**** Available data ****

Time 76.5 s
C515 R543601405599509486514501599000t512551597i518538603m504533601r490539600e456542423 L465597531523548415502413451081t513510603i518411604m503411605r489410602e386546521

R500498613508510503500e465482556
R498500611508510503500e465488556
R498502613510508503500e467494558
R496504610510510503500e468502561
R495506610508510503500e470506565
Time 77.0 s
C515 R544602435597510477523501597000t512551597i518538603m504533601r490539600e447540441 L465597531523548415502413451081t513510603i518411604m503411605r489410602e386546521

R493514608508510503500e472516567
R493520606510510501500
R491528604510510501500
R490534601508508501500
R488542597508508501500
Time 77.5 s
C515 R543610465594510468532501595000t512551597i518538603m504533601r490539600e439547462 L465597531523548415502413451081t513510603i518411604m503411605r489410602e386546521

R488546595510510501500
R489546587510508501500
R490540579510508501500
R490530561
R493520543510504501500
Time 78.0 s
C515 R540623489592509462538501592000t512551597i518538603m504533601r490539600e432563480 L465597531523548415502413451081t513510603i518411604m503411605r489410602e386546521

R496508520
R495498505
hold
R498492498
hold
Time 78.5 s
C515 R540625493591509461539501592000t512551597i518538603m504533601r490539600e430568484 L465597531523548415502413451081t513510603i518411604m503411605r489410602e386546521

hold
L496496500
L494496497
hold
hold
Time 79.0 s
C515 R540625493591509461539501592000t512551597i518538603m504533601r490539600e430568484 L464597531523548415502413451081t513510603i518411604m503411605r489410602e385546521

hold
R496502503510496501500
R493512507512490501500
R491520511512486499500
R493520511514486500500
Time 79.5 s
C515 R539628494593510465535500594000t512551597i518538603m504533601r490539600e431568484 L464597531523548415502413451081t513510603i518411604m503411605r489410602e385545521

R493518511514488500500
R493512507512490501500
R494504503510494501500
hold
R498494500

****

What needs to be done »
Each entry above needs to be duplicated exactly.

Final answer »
Time 76.5 s
C515 R543601405599509486514501599000t512551597i518538603m504533601r490539600e456542423 L465597531523548415502413451081t513510603i518411604m503411605r489410602e386546521

R500498613508510503500e465482556
R498500611508510503500e465488556
R498502613510508503500e467494558
R496504610510510503500e468502561
R495506610508510503500e470506565
Time 77.0 s
C515 R544602435597510477523501597000t512551597i518538603m504533601r490539600e447540441 L465597531523548415502413451081t513510603i518411604m503411605r489410602e386546521

R493514608508510503500e472516567
R493520606510510501500
R491528604510510501500
R490534601508508501500
R488542597508508501500
Time 77.5 s
C515 R543610465594510468532501595000t512551597i518538603m504533601r490539600e439547462 L465597531523548415502413451081t513510603i518411604m503411605r489410602e386546521

R488546595510510501500
R489546587510508501500
R490540579510508501500
R490530561
R493520543510504501500
Time 78.0 s
C515 R540623489592509462538501592000t512551597i518538603m504533601r490539600e432563480 L465597531523548415502413451081t513510603i518411604m503411605r489410602e386546521

R496508520
R495498505
hold
R498492498
hold
Time 78.5 s
C515 R540625493591509461539501592000t512551597i518538603m504533601r490539600e430568484 L465597531523548415502413451081t513510603i518411604m503411605r489410602e386546521

hold
L496496500
L494496497
hold
hold
Time 79.0 s
C515 R540625493591509461539501592000t512551597i518538603m504533601r490539600e430568484 L464597531523548415502413451081t513510603i518411604m503411605r489410602e385546521

hold
R496502503510496501500
R493512507512490501500
R491520511512486499500
R493520511514486500500
Time 79.5 s
C515 R539628494593510465535500594000t512551597i518538603m504533601r490539600e431568484 L464597531523548415502413451081t513510603i518411604m503411605r489410602e385545521

R493518511514488500500
R493512507512490501500
R494504503510494501500
hold
R498494500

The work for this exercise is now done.